Somewhat understably, Paris has become a poster child for cycling and urbanism in recent years. With mayor Anne Hidalgo’s visionary leadership demonstrating what can be achieved with sufficient political will, she’s transformed the city from a cycling no-go, to a model for other cities to follow.
The last time we were in Paris back in 2008, it was a very different place. While by that time, the city had already established its successful Vélib bike share, it wasn’t somewhere you’d want to cycle. The city was still very heavily dominated by motor traffic, with little safe space for cycling.
Having seen about the amazing improvements for cycling that Mayor Hidalgo has implemented, it was somewhere I was keen to visit. So when looking at options for a summer half term break in 2024, I persuaded the family to spend a week in the city of light.
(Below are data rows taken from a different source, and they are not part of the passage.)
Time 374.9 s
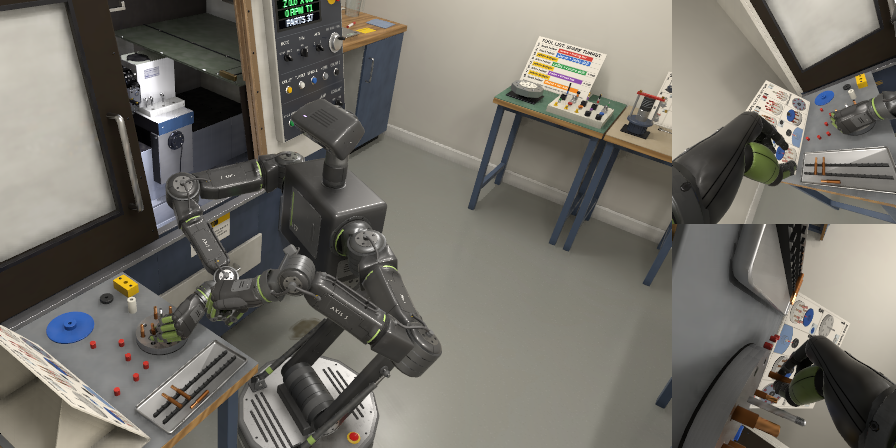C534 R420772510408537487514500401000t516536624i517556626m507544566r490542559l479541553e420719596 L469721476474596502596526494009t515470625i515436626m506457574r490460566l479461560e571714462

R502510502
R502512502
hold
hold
For our trip to the city, we found a 5th floor Airbnb apartment in the 17th arrondissement, in the north west of Paris. This was located close to the Périphérique, the Boulevard that surrounds Paris, which was originally the location of a defensive wall and now features a dual carriageway, tramway and cycling provision.
Our apartment was also located near to the 13 and 14 Metro lines, so with the T3b tramway on the Périphérique as well, there was no shortage of public transport options. Though as you can probably guess, I was more interested to know what the links for cycling were like, which I’m pleased to say were pretty good.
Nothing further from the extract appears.